Global kiwifruit giant Zespri is looking to scale up its presence to 100 cities in China from the current 50 and bring onboard more partners in the next five years as it looks to tap into rising market opportunities.
“The China market is undoubtedly one of the most important markets for Zespri,” said Michael Jiang, general manager of Zespri Greater China. “Starting from 2019, China has become Zespri’s number one market worldwide. While local sales only accounted for 5 percent of Zespri’s global sales 10 years ago, that figure rose to nearly 20 percent last year.”
“Over the past 10 years we have grown rapidly in the China market, fueled by rising urbanization, a growing middle class and consumers’ increasing demand for healthy, nutritious foods,” Jiang said.
The New Zealand-based company has launched its new China strategy to support business expansion in China, including enhancing brand awareness, expanding its footprint and continuously introducing new products such as a new breed of red kiwifruit in the local market.
Looking ahead to the next five years, Jiang sees huge growth potential in the China market. “While we’ve seen rapid development in China, the household penetration rate of Zespri kiwifruits in the country is only 20 percent.
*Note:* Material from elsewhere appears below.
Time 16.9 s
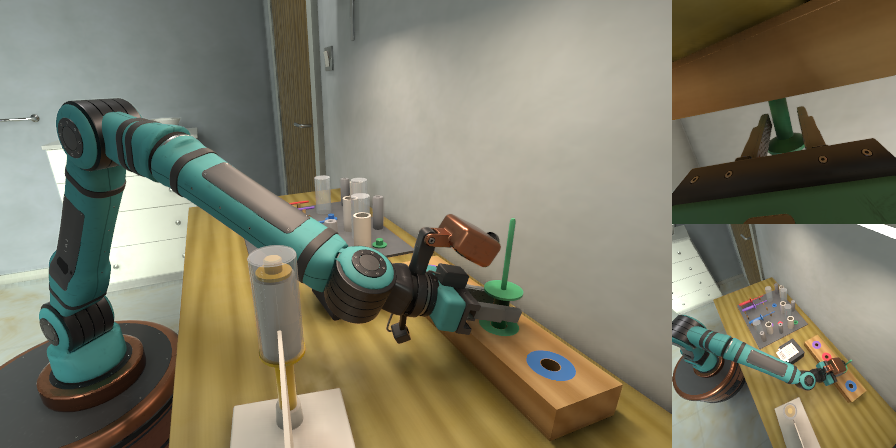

We aim to further boost the figure in the next five years.”
Zespri’s goal is to double sales in China in the next five years with a 15 percent annual compound growth rate.
Currently, its China business mainly covers economically developed coastal regions in the east, such as the Pearl River Delta region, and its next phase expansion will focus on more inland cities in provinces such as Henan, Hubei, Sichuan, Hunan and Anhui.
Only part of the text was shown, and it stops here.